Édité par Osman publishing qui a ouvert un Book Café à cet endroit il y a deux ans, il permet de comprendre comment un projet architectural peut se concevoir et se développer en cohérence avec son contexte culturel, social et environnemental, tout en étant éminemment contemporain. Unique en son genre, ce lieu a été précédé par d’autres maisons signées Marc Gossé à Albion (Maurice) puis pour Rodrigues, à Fond-la-Digue ou encore à La Fouche Castor. Ces préliminaires permettent de comprendre ce que l’auteur appelle l’architecture bioclimatique…
Toitures en tôle, blocs de béton, structures en béton armé : on retrouve pour ces constructions les matériaux habituels que les ouvriers du bâtiment savent mettre en oeuvre et qui ne font pas trop monter la facture… Mais l’architecte y introduit aussi dans la mesure du possible des matériaux de l’endroit, tel que les pierres de La Fouche-Castor et surtout il conçoit le bâtiment en harmonie avec les caractéristiques de son cadre naturel, en respectant un certain nombre de règles liées à la ventilation naturelle, la distribution de la lumière et de l’ensoleillement, au captage de l’énergie solaire ou encore à la gestion économique de l’eau. S’y associe par exemple la présence de plantes endémiques ou acclimatées, d’un poulailler ou même d’une piscine écologique.
Tout cela génère des emplois et de la formation dans le voisinage tant dans la phase de construction qu’ensuite pour l’entretien. Mais ces projets demeuraient privés et leurs concepteurs voulaient aller plus loin dans leur démarche. C’est pourquoi Marie-Rose Roussety, Lisiane Thomas-Roussety et Marc Gossé ont décidé de créer Décoculture il y a cinq ans, une contraction de « Développement et écologie par la culture ». Cette association se finance par la rémunération de services de consultance dans les domaines du développement, de l’architecture et de la culture en général.
À ceux qui imaginent l’architecte comme celui qui dessine des plans millimétrés à la règle et au compas, ce livre rappelle qu’il est avant cela et avant tout observateur, réfléchi et imaginatif. Marc Gossé en appelle à une compréhension fine des contraintes de son environnement, aux traditions comme aux innovations, à la littérature (citant plusieurs écrivains mauriciens par exemple), à la réflexion politique, sociale et philosophique et à la culture. Il s’est imprégné au fil du temps depuis 1998 des différentes formes d’architecture présentes ici, en les étudiant et en les peignant. Outre ses réflexions personnelles sur le développement et les enjeux de l’autonomie rodriguaise, sont cités par exemple dans ce livre Pierre Bourdieu, Daniel Cohen, Alexandre Jollien, Joseph Stiglitz, etc.

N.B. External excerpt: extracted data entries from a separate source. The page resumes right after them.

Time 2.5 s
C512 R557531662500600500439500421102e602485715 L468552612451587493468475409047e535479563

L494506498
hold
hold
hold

Partant du principe que la culture imprègne toutes les dimensions de la vie quotidienne, Décoculture propose non seulement des activités artistiques, mais aussi des expositions, conférences, séminaires de formation ayant trait aux défis environnementaux, à l’aménagement du territoire et l’architecture, à la santé, à l’agriculture ou encore aux industries. Ce lieu de débat, de réflexion et d’innovation se situe loin de « la promotion d’une culture officielle instrumentalisée par dans les ambitions touristiques ou les conformismes folkloriques » et s’attache à la « liberté de parole, apolitique et laïque ».

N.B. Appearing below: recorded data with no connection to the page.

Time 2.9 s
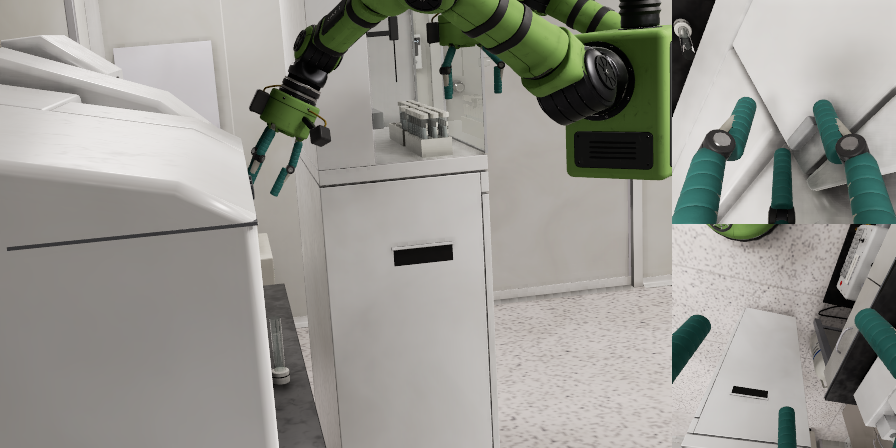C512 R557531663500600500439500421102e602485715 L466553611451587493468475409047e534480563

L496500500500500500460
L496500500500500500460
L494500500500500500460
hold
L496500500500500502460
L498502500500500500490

Cette association ne propose rien d’autre qu’un modèle de développement basé sur les ressources et les potentialités propres à Rodrigues. Les Eco-cases, ces maisons écologiques et économiques que Marc Gossé y a conçues en constituent une parfaite illustration… Une collecte de livres a permis de démarrer la bibliothèque, à laquelle se sont ajoutées une librairie-papeterie commerciale et une cafétéria. Outre les peintres tels que Desiré Wong So qui ont exposé dans la salle polyvalente, des artistes ou écrivains comme Ben Gontran, l’accordéoniste Ton Yom, les groupes Akoustika et Gold, ou encore Aurèle André et le conteur Rosange sont des habitués des lieux.